Content warning: sexual harassment
The UC Board of Regents amended the investigation policy for reviewing allegations of UC regent misconduct May 21, following an investigation into sexual harassment allegations raised against UC Regent George Kieffer in November 2019, which have since been cleared.
UC Santa Cruz graduate student Rebecca Ora, who could not be reached for comment as of press time, publicly raised the allegations during a regents meeting in November 2019, citing a 2014 incident in which Kieffer allegedly grasped her leg under a dinner table throughout a university event discussing tuition hikes.
In a previous interview with The Daily Californian, Ora said she first filed a formal complaint through the university in July 2018 prior to her public remarks.
The public allegations then spurred a subsequent investigation by the university, which was “completed several weeks ago,” according to an email from UC Office of the President, or UCOP, spokesperson Claire Doan.
In the email, Doan said the investigation addressed the allegations in accordance with the university’s sexual violence and sexual harassment, or SVSH, policy and Regents Policy 1112, the Policy on Review of Allegations of Board Member Misconduct.
“Based on the evidence gathered through the third-party investigation, the investigator did not find, by a preponderance of the evidence, that the reported conduct occurred,” Doan said in the email.
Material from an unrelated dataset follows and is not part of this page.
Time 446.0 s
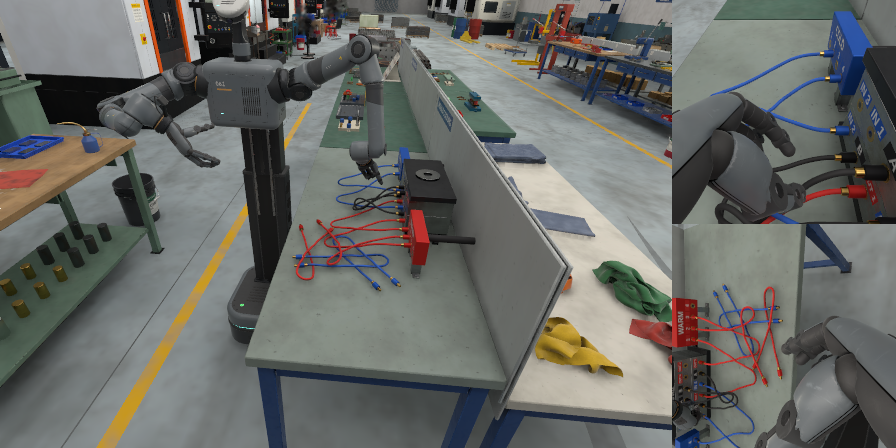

During the regents’ May 20 meeting, amendments were presented to Regents Policy 1112, including a call for the UC Title IX officer to apply the university’s SVSH policy to both the complainant and the respondent regent, according to an official document.
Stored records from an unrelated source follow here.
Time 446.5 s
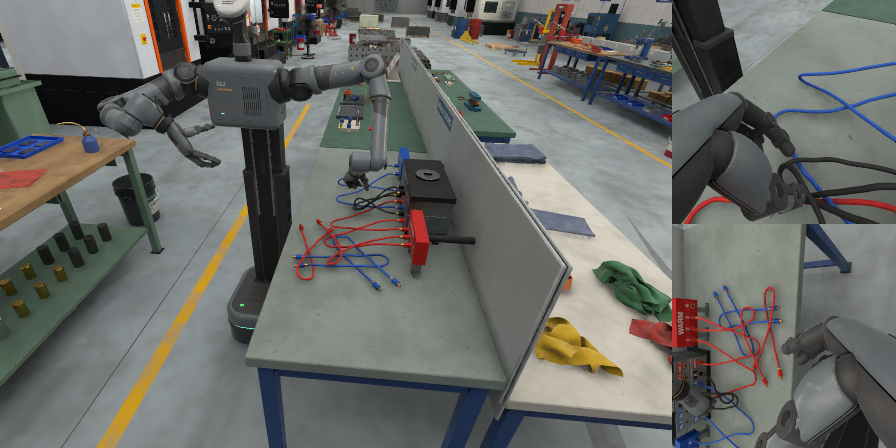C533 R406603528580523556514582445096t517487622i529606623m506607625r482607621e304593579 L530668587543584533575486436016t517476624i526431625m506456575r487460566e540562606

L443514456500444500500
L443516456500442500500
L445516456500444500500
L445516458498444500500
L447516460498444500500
The document also called for the policy to apply when complaints of misconduct relate to both official conduct and nonofficial conduct that could present a breach of the university’s SVSH policy. Previously, the UC sexual harassment policy did not apply to regents when not on duty.
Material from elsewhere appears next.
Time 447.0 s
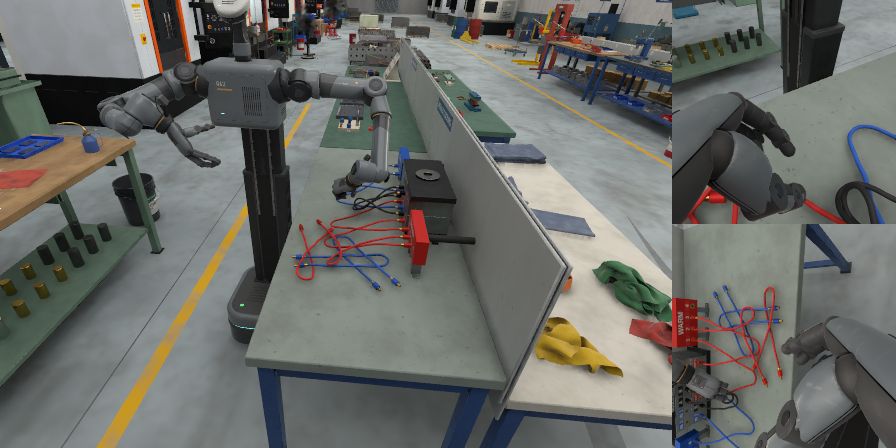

Additionally, complainants would be entitled to procedural protections parallel to the regents’, including the ability to review and respond to evidence before the investigation is finished, according to the document.
According to Kieffer, the policy, which has since been passed, informed parts of the investigation regarding the sexual assault allegations raised against him.
Kieffer also said in an email that the regents had no role in the investigation or its findings and that the investigator was independent of the Board of Regents. He added that the incident “simply didn’t happen.”
“The charge was very hurtful to me,” Kieffer said in the email. “In over 40 years of public life no one has suggested anything like this about me.”
UCOP declined to comment further or release the investigator’s report due to privacy laws.